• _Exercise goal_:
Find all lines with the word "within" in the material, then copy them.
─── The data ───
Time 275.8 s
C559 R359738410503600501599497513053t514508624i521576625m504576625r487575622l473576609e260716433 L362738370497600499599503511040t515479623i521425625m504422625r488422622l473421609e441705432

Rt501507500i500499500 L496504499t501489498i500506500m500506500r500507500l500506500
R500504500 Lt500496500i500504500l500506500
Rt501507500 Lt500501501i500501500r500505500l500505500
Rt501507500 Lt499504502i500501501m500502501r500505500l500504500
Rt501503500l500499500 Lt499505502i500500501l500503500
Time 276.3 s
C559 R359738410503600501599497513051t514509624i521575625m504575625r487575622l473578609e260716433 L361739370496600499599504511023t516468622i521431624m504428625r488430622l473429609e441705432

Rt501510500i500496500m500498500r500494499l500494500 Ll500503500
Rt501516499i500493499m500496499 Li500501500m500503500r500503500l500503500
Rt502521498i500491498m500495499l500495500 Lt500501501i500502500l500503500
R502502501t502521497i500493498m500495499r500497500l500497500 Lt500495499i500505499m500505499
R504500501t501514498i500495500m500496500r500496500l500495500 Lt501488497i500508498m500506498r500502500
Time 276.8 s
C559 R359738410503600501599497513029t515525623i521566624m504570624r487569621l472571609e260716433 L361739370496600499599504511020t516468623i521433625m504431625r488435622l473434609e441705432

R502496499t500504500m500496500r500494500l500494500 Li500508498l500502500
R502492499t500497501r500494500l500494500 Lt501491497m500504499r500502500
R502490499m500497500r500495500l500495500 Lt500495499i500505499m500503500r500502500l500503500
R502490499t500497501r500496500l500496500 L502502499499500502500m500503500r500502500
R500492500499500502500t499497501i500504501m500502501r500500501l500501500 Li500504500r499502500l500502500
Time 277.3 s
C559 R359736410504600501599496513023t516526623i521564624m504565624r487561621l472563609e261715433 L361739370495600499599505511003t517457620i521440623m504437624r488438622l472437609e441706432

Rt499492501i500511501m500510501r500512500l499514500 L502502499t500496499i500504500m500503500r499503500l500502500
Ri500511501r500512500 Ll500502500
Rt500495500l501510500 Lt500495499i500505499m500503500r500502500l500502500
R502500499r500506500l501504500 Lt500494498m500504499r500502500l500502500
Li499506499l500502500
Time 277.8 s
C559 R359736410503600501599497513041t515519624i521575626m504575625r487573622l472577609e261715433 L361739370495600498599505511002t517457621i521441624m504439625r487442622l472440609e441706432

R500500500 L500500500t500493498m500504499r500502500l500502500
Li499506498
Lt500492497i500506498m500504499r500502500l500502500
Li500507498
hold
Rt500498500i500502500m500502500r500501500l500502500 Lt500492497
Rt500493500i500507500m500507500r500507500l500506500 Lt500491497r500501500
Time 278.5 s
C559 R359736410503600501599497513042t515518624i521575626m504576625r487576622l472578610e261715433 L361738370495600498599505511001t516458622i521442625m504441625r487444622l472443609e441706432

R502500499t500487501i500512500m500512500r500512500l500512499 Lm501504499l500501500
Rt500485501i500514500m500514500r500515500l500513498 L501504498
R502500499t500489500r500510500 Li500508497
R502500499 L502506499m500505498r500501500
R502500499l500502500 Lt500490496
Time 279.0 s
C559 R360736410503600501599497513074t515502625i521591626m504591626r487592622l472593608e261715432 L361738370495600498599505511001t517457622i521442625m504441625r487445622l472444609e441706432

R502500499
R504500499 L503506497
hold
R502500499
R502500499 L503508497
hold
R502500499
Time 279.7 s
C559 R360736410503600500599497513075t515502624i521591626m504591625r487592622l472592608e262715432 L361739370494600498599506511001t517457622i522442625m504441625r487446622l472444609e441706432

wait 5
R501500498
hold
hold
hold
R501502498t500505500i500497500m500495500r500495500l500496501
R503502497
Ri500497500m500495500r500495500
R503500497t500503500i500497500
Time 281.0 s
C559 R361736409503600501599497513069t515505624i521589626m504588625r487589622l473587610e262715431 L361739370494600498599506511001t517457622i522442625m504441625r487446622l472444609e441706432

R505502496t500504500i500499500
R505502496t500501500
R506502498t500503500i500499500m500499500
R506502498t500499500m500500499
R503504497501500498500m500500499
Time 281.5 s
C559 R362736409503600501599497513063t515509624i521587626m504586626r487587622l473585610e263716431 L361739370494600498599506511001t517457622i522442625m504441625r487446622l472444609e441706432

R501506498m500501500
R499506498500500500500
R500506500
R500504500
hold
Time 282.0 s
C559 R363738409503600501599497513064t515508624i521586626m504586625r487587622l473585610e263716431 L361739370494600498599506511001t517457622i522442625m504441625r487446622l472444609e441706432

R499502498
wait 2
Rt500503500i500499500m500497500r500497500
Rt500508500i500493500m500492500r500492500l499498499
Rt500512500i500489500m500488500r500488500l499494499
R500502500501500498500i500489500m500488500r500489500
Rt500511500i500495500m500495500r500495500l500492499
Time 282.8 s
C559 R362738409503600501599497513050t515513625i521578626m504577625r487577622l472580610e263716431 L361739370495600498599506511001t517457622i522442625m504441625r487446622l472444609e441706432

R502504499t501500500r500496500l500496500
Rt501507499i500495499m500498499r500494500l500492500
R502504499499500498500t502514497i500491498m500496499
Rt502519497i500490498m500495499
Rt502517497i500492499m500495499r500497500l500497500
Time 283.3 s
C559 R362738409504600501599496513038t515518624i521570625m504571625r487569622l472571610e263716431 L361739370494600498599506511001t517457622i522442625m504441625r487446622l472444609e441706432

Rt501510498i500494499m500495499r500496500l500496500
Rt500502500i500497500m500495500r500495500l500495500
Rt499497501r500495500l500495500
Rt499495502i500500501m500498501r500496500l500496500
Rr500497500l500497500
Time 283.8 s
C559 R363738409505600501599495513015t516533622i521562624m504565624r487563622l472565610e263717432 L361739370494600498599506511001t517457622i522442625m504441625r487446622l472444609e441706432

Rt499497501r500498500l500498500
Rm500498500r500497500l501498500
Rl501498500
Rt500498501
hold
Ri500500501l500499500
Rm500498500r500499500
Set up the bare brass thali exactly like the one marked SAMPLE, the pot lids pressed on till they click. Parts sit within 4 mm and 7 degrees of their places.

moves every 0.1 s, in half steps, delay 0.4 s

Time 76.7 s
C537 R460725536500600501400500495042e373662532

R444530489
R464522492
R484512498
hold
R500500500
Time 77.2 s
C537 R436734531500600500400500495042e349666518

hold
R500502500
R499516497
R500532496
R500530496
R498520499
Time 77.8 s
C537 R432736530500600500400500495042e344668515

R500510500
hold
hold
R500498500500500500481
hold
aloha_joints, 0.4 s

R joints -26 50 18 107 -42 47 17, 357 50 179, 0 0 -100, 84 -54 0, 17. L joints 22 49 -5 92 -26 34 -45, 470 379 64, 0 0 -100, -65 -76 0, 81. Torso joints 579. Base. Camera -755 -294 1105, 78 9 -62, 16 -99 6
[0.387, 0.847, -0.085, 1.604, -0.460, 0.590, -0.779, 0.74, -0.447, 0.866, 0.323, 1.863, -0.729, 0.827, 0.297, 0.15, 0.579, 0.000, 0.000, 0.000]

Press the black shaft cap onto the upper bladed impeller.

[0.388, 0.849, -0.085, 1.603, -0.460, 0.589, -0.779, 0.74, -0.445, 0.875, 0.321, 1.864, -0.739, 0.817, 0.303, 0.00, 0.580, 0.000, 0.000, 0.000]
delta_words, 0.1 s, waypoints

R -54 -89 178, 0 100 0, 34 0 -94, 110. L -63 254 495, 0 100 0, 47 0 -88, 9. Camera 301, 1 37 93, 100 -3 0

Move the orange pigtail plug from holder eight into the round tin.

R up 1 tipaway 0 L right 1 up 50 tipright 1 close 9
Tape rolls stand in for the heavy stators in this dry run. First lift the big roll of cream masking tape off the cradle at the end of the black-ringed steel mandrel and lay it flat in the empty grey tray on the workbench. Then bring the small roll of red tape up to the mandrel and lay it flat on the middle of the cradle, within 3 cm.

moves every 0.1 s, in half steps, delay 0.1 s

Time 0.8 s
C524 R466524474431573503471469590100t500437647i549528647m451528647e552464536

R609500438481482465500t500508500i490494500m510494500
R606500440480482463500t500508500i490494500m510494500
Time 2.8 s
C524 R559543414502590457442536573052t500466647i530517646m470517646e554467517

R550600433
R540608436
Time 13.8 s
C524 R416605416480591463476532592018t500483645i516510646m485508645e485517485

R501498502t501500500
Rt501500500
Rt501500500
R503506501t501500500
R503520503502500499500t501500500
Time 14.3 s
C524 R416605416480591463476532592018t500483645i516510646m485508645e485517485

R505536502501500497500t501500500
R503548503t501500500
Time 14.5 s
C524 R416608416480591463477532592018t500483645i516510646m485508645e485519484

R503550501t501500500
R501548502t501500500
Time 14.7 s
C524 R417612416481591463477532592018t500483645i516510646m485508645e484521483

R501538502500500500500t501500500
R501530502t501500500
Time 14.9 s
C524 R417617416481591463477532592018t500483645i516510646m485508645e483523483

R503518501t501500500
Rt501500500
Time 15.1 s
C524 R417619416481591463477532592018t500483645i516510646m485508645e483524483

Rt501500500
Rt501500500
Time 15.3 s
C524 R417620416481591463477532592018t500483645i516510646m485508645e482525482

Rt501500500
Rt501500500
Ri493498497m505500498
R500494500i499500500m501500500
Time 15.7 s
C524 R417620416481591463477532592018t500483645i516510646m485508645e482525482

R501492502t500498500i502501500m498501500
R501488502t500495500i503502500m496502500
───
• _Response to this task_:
Set up the bare brass thali exactly like the one marked SAMPLE, the pot lids pressed on till they click. Parts sit within 4 mm and 7 degrees of their places.
Tape rolls stand in for the heavy stators in this dry run. First lift the big roll of cream masking tape off the cradle at the end of the black-ringed steel mandrel and lay it flat in the empty grey tray on the workbench. Then bring the small roll of red tape up to the mandrel and lay it flat on the middle of the cradle, within 3 cm.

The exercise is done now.